X
Business

Everyone has a secret life but will Google find it?

Gabriel García Márquez wrote: "Everyone has three lives: a public life, a private life, and a secret life."Sometime these lives intersect on the Internet.
Written by Tom Foremski, Contributor

Gabriel García Márquez wrote: "Everyone has three lives: a public life, a private life, and a secret life."

Sometime these lives intersect on the Internet. And this is why people are encouraged to be watchful about what they do on the Internet. The advice is to not engage in anything that might come back to haunt you because Google, in its zeal to index everything it can find, will find things that you might not want to be found.

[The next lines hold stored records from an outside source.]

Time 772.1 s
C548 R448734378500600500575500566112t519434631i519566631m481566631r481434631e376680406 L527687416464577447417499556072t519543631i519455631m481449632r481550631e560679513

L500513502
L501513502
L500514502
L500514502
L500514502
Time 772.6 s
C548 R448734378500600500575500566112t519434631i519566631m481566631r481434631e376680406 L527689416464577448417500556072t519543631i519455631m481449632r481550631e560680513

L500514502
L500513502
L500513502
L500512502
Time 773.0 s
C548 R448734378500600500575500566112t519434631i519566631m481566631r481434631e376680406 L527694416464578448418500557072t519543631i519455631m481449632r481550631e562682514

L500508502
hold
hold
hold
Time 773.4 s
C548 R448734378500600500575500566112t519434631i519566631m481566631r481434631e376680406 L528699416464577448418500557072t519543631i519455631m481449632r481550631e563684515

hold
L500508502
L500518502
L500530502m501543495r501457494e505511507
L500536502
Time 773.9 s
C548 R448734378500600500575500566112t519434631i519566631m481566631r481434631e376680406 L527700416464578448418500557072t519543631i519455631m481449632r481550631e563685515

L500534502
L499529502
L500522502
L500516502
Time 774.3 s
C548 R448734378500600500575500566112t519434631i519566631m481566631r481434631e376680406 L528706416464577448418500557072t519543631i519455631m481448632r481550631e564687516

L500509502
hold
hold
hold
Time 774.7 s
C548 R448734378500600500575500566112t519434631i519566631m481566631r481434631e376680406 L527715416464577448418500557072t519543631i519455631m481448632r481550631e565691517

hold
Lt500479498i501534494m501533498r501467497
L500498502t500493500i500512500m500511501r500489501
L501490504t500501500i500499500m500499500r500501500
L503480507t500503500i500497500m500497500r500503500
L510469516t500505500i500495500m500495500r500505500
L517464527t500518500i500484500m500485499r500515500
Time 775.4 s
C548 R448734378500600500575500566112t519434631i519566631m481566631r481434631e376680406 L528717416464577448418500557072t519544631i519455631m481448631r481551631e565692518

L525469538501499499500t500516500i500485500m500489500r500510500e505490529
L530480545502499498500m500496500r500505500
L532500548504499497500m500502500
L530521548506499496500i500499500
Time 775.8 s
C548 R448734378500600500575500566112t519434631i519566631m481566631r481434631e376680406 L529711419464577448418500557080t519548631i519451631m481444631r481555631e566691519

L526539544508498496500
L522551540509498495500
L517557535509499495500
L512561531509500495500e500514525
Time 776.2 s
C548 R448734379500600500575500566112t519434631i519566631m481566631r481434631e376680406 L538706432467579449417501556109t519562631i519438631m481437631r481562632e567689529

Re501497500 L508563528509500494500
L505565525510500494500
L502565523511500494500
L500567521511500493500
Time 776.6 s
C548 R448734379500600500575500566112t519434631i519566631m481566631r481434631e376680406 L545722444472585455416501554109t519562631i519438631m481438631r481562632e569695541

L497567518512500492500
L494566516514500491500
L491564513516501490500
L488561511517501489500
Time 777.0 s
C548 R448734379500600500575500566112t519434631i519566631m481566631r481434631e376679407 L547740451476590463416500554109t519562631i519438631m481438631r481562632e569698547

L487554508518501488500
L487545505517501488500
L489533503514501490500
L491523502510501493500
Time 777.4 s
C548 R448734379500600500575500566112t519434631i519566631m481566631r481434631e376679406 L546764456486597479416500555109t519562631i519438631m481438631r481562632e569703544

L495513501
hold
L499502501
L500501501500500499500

But is this really true? I did an experiment and Googled "Tom Foremski." Google found 135,000 references. I started clicking to see if I could find the very last search result, number 135,000. But I couldn't, I could only get as far as 552 results before I got this message:

In order to show you the most relevant results, we have omitted some entries very similar to the 552 already displayed. If you like, you can repeat the search with the omitted results included.

I clicked on the "omitted results" and got even fewer results, just 196 links. Either way, the most pages viewable that were indexed "Tom Foremski" was 552 -- just 0.4 percent of the total index.

So it's not true that an employer, or anyone else, can easily find potentially embarassing things about you through a simple search.

While being careful about what you post is still good advice, I have even better advice: be very active on the Internet -- anything bad will be diluted into the long tail of you.